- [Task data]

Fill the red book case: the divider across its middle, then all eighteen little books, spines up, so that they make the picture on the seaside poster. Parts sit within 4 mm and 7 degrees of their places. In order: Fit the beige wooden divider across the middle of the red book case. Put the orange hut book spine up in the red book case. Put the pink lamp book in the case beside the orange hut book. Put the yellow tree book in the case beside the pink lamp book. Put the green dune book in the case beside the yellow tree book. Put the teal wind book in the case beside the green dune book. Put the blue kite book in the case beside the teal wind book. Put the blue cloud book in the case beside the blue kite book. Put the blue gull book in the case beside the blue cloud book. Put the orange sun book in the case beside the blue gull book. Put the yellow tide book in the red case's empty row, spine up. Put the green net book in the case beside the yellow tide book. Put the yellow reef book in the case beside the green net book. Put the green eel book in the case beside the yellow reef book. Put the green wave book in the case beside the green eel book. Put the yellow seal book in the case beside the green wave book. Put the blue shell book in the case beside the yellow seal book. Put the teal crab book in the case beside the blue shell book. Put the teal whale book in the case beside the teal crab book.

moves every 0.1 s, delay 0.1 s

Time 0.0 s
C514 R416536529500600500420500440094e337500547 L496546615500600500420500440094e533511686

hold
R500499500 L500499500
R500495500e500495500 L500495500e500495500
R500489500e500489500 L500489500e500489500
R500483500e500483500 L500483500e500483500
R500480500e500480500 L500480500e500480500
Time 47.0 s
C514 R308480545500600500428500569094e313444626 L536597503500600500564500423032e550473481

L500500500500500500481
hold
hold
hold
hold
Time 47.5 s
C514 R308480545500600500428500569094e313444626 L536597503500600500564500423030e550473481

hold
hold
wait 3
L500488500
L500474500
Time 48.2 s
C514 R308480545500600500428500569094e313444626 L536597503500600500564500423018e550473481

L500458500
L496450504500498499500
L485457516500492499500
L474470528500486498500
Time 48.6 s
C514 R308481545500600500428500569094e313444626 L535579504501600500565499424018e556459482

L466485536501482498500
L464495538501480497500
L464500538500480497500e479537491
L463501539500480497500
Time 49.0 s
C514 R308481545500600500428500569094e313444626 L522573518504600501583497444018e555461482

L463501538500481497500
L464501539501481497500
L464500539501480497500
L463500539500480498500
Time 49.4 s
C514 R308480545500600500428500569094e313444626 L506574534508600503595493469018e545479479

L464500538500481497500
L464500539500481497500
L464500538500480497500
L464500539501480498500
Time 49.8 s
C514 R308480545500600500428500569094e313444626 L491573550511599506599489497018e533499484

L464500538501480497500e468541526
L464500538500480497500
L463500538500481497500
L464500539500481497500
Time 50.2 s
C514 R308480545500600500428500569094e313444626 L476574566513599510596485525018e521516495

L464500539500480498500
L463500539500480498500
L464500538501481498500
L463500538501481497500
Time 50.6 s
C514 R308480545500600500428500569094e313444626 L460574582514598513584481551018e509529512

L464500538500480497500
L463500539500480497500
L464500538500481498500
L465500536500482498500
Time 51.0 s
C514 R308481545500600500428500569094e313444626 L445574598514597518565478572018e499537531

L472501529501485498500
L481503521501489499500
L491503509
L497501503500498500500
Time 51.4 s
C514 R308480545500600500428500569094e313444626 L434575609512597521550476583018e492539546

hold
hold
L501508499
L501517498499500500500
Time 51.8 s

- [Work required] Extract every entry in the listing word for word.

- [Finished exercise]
Fill the red book case: the divider across its middle, then all eighteen little books, spines up, so that they make the picture on the seaside poster. Parts sit within 4 mm and 7 degrees of their places. In order: Fit the beige wooden divider across the middle of the red book case. Put the orange hut book spine up in the red book case. Put the pink lamp book in the case beside the orange hut book. Put the yellow tree book in the case beside the pink lamp book. Put the green dune book in the case beside the yellow tree book. Put the teal wind book in the case beside the green dune book. Put the blue kite book in the case beside the teal wind book. Put the blue cloud book in the case beside the blue kite book. Put the blue gull book in the case beside the blue cloud book. Put the orange sun book in the case beside the blue gull book. Put the yellow tide book in the red case's empty row, spine up. Put the green net book in the case beside the yellow tide book. Put the yellow reef book in the case beside the green net book. Put the green eel book in the case beside the yellow reef book. Put the green wave book in the case beside the green eel book. Put the yellow seal book in the case beside the green wave book. Put the blue shell book in the case beside the yellow seal book. Put the teal crab book in the case beside the blue shell book. Put the teal whale book in the case beside the teal crab book.

moves every 0.1 s, delay 0.1 s

Time 0.0 s
C514 R416536529500600500420500440094e337500547 L496546615500600500420500440094e533511686

hold
R500499500 L500499500
R500495500e500495500 L500495500e500495500
R500489500e500489500 L500489500e500489500
R500483500e500483500 L500483500e500483500
R500480500e500480500 L500480500e500480500
Time 47.0 s
C514 R308480545500600500428500569094e313444626 L536597503500600500564500423032e550473481

L500500500500500500481
hold
hold
hold
hold
Time 47.5 s
C514 R308480545500600500428500569094e313444626 L536597503500600500564500423030e550473481

hold
hold
wait 3
L500488500
L500474500
Time 48.2 s
C514 R308480545500600500428500569094e313444626 L536597503500600500564500423018e550473481

L500458500
L496450504500498499500
L485457516500492499500
L474470528500486498500
Time 48.6 s
C514 R308481545500600500428500569094e313444626 L535579504501600500565499424018e556459482

L466485536501482498500
L464495538501480497500
L464500538500480497500e479537491
L463501539500480497500
Time 49.0 s
C514 R308481545500600500428500569094e313444626 L522573518504600501583497444018e555461482

L463501538500481497500
L464501539501481497500
L464500539501480497500
L463500539500480498500
Time 49.4 s
C514 R308480545500600500428500569094e313444626 L506574534508600503595493469018e545479479

L464500538500481497500
L464500539500481497500
L464500538500480497500
L464500539501480498500
Time 49.8 s
C514 R308480545500600500428500569094e313444626 L491573550511599506599489497018e533499484

L464500538501480497500e468541526
L464500538500480497500
L463500538500481497500
L464500539500481497500
Time 50.2 s
C514 R308480545500600500428500569094e313444626 L476574566513599510596485525018e521516495

L464500539500480498500
L463500539500480498500
L464500538501481498500
L463500538501481497500
Time 50.6 s
C514 R308480545500600500428500569094e313444626 L460574582514598513584481551018e509529512

L464500538500480497500
L463500539500480497500
L464500538500481498500
L465500536500482498500
Time 51.0 s
C514 R308481545500600500428500569094e313444626 L445574598514597518565478572018e499537531

L472501529501485498500
L481503521501489499500
L491503509
L497501503500498500500
Time 51.4 s
C514 R308480545500600500428500569094e313444626 L434575609512597521550476583018e492539546

hold
hold
L501508499
L501517498499500500500
Time 51.8 s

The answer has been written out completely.